一具具拿着简陋武器的骷髅和黑僵从泥沙中升起,化为一个个虎背熊腰的剽悍武士,就如他们生前一般,转眼间就集结成军阵,然后向着三人一起举起了手中的刀枪旗戟。
三人看到武器简陋,本来不甚在意,但当连神道业火也被那个巨人嚼着吃了之后,云中君不由得愕然道:”那可是可以燃尽后天万物的神灵业火,居然吃了?!“
沈中玉道:”此地是被他心念隔成的小空间,他觉得这火凤是鸟,能吃的,他自然也能吃。不过,能够燃尽怨气,让我们可以稍稍下地,这神灵业火也是功德无量了。“
云中君闻言不由得一顿,过了一会儿才说道:”那这些骨箭、木棒也是拳拳到肉的不成?“
“对。”沈中玉从袖囊里翻出在蚩尤墓中收集来的弓箭,弯弓搭箭,一箭就了结了其中一个带头冲来的大汉,一箭正中顶门,那个大汉自然就倒了下去,然后往后一跳,再射一箭,又解决了一人。
楚凤歌见此,仗剑直入,尽情地展现了自己在剑道上的修为,将敢于围过来的武士纷纷挑落在地,最后他抢了对面的一杆长戈,一挥戈,又扫了一圈的人,间或能突破过来的都被他的长剑再次打落。

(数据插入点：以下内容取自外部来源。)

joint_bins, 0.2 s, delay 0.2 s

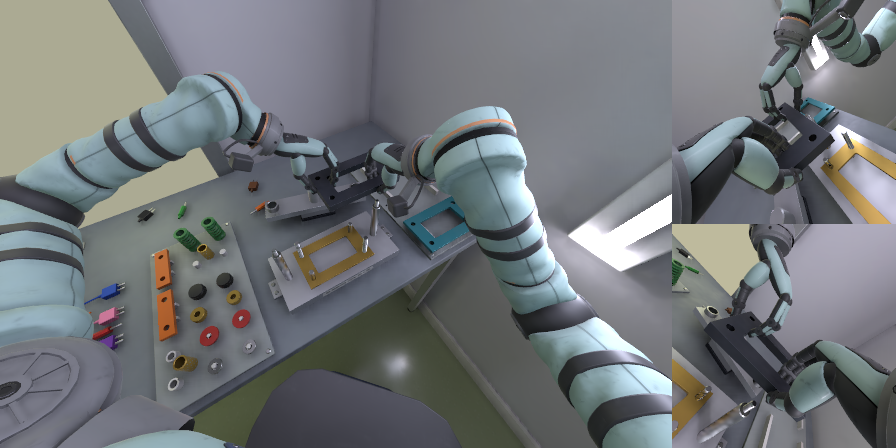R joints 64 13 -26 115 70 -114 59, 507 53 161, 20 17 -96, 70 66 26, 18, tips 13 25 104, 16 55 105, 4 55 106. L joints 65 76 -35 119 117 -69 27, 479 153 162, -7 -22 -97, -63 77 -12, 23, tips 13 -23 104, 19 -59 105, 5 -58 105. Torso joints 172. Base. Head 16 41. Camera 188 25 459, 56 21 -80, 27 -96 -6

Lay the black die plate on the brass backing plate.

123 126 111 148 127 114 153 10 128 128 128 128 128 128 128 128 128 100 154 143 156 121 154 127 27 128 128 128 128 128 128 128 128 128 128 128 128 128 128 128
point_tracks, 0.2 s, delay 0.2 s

云中君在此时却是最为狼狈的一个,自幼修行的是神道祝告之法,虽也曾锻体,但论体术修为,却实在一般,此刻拎着剑,上蹿下跳,左闪右避。
楚凤歌眼角余光看到,忍无可忍一般喊了一声:”过来!“说罢,挥剑劈开拦路之人,与云中君汇合。云中君待在他身后,心稍稍一松,然后朝天默祝,甘霖普善咒落下。
楚凤歌感觉精神一振,更似是斩瓜切菜一般将围在四周的敌人杀死,剑走轻灵,戈如疾风,只是在其脖项上轻轻一划,就送一个尸体重归寂静。

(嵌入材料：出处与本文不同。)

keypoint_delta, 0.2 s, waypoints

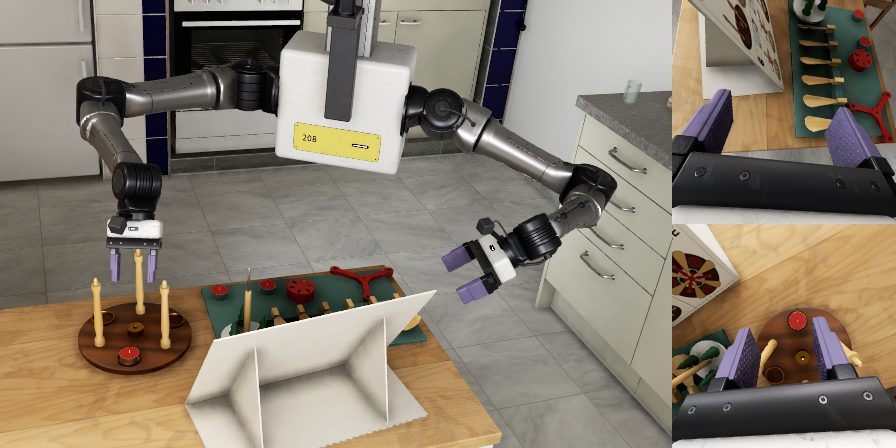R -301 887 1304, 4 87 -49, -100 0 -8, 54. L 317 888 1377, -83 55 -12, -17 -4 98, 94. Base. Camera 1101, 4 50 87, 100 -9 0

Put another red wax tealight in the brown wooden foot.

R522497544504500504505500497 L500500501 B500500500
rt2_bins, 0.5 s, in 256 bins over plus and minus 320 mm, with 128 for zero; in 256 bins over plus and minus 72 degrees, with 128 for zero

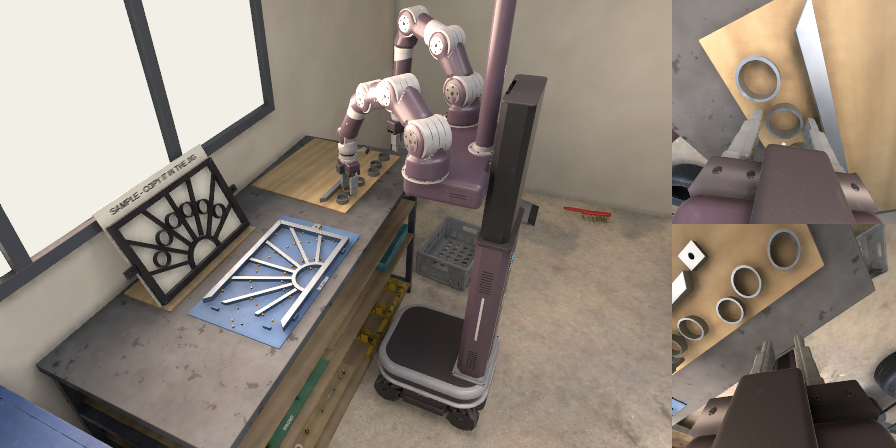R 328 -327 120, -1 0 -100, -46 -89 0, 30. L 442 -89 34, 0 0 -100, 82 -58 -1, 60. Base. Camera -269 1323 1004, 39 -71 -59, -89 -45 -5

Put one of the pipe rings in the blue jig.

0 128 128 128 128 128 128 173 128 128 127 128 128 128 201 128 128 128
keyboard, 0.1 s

沈中玉一边放箭,一边不断变换方位,也走到两人跟前,说:“你们也缓着些。”
“嗯?”
“在他心中,我们是凡人,也是会累的。”沈中玉说着,甩了甩手腕,道:“等再迟些,我就该手指头磨出血来了。”
两人面面相觑,云中君道:“该如何做,沈真人直说就说,我们会遵行的。”
“好。”沈中玉听到这个,暗道幸好正道真人在识时务这点上还是不错的,就说道:”我们围上去,打要害,估计要多依仗云中仙客了。至于其他,就拼死一搏罢了。“
“好。”楚凤歌剑光一翻,又将数个敢于围上来的武士撂倒在地,带着人就往前走。
云中君虔心默祝,就感觉到隔开空间的心念是何等强大坚定,带着浓烈的的绝望气息,竟连化神真人的神识也无法动摇,甚至要被他同化,落下泪下,他灵机一动,索性利用起这绝望气息。

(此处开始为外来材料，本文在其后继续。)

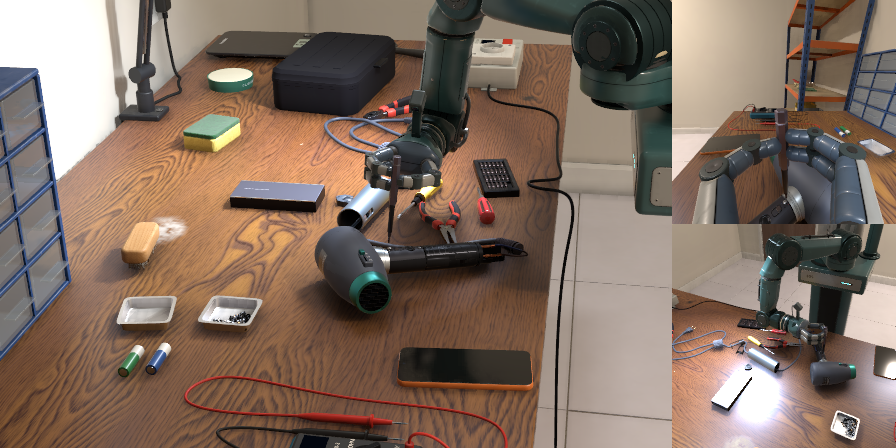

一瞬间,本来就阴暗的天空更加暗沉,同时丝丝苦雨落下,带来无尽的绝望之意,喑哑悲凉的歌声四起,令人堕泪。本来还在围攻三人的军士忍耐不住就丢下手中的武器,捂脸痛哭起来,然后在无尽的悲伤中终于想起了自己战败被杀的事实,化为枯骨。
沈中玉和楚凤歌两人也感觉到了心生悲凉,仿佛看到了蛮荒之时,那一场血流成河的大战。
在蚩尤和黄帝大战之时,此地还不是沙漠,而是一片湿润富饶的沼泽地。九黎族人就在此地休养生息。但是后来,蚩尤和黄帝争锋之时,连首领蚩尤也是身首两截、战死异乡。而蚩尤兄弟带领大军节节败退,却被衔尾追杀,从十万大军到最后不足一万人,还有大部分是从本地抽调来的青壮。最后这些人都死在了这里。
九黎遗民出于敬仰,将这些尸骨收敛起来,安葬在蚩尤大墓中。但因为怨气不散,墓中人皆化为僵尸,甚至真灵不散,留于人体内,成为非生非死的妖尸,此地也在僵尸怨气之下,千年不雨,从沼泽逐渐化为沙漠。而就在不到一日前,连这个大墓都被掀开了。
沈中玉擦了擦脸上几乎止不住的眼泪,跟云中君道:”云中君道友大才,但能否稍稍缓一缓?“
云中君同样泪流满面地和他说:“我也想。”
沈中玉闻言,很是好奇地看了一眼楚凤歌,发现他一脸漠然地看过来,虽然也是清泪长流,但还是板着脸,只是冷冷地擦了擦手中的剑,道:”快到了。“就是迎风流泪也显得优雅缓慢且理所当然至极。